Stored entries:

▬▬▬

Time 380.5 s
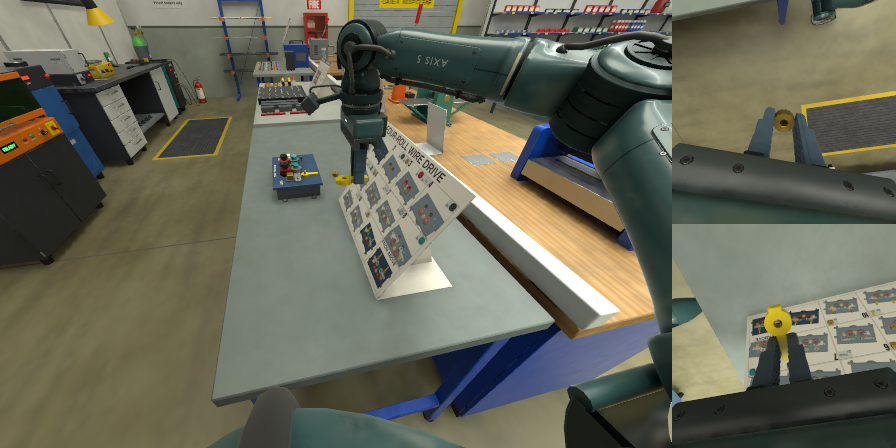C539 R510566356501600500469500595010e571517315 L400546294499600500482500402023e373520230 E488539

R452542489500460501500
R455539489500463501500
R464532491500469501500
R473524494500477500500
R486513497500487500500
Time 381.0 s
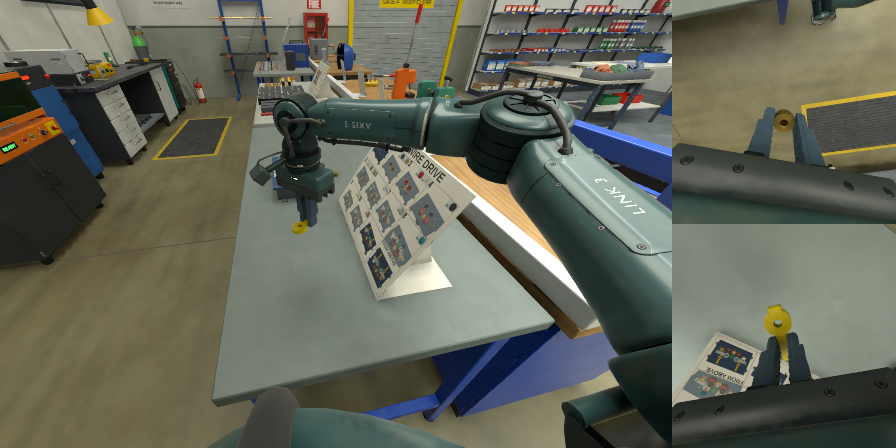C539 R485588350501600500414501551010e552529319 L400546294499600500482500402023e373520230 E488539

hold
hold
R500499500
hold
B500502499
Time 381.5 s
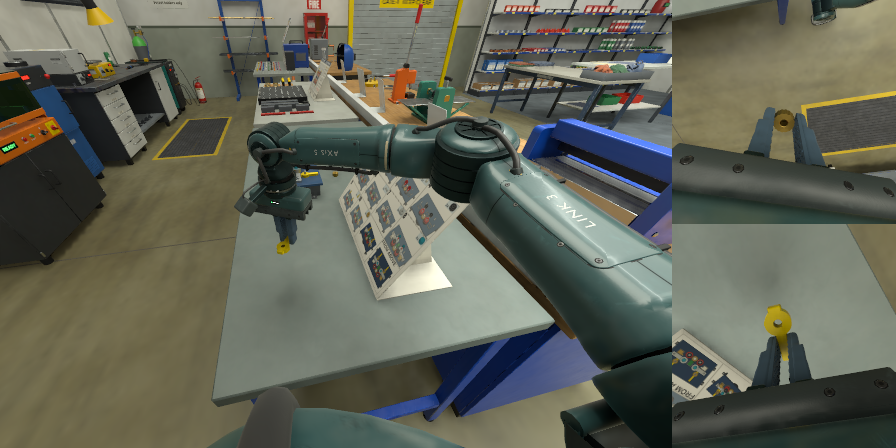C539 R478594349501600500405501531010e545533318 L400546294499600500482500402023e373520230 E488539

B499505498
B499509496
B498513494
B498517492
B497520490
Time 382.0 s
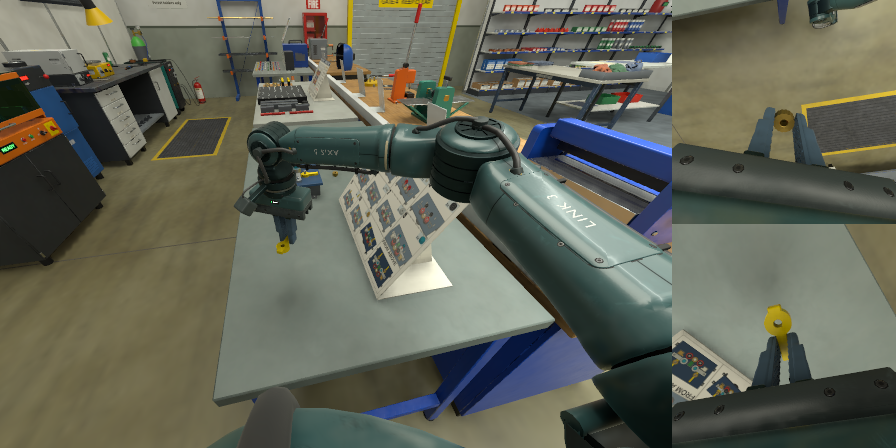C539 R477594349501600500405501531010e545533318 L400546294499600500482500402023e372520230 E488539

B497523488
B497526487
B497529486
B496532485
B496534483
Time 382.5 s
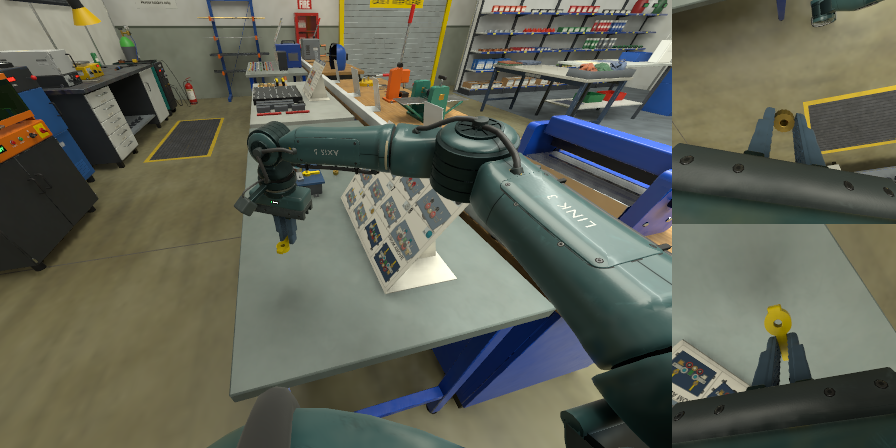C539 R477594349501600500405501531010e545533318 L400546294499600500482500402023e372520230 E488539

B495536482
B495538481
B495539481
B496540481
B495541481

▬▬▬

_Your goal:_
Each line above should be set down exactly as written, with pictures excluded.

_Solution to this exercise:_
Time 380.5 s
C539 R510566356501600500469500595010e571517315 L400546294499600500482500402023e373520230 E488539

R452542489500460501500
R455539489500463501500
R464532491500469501500
R473524494500477500500
R486513497500487500500
Time 381.0 s
C539 R485588350501600500414501551010e552529319 L400546294499600500482500402023e373520230 E488539

hold
hold
R500499500
hold
B500502499
Time 381.5 s
C539 R478594349501600500405501531010e545533318 L400546294499600500482500402023e373520230 E488539

B499505498
B499509496
B498513494
B498517492
B497520490
Time 382.0 s
C539 R477594349501600500405501531010e545533318 L400546294499600500482500402023e372520230 E488539

B497523488
B497526487
B497529486
B496532485
B496534483
Time 382.5 s
C539 R477594349501600500405501531010e545533318 L400546294499600500482500402023e372520230 E488539

B495536482
B495538481
B495539481
B496540481
B495541481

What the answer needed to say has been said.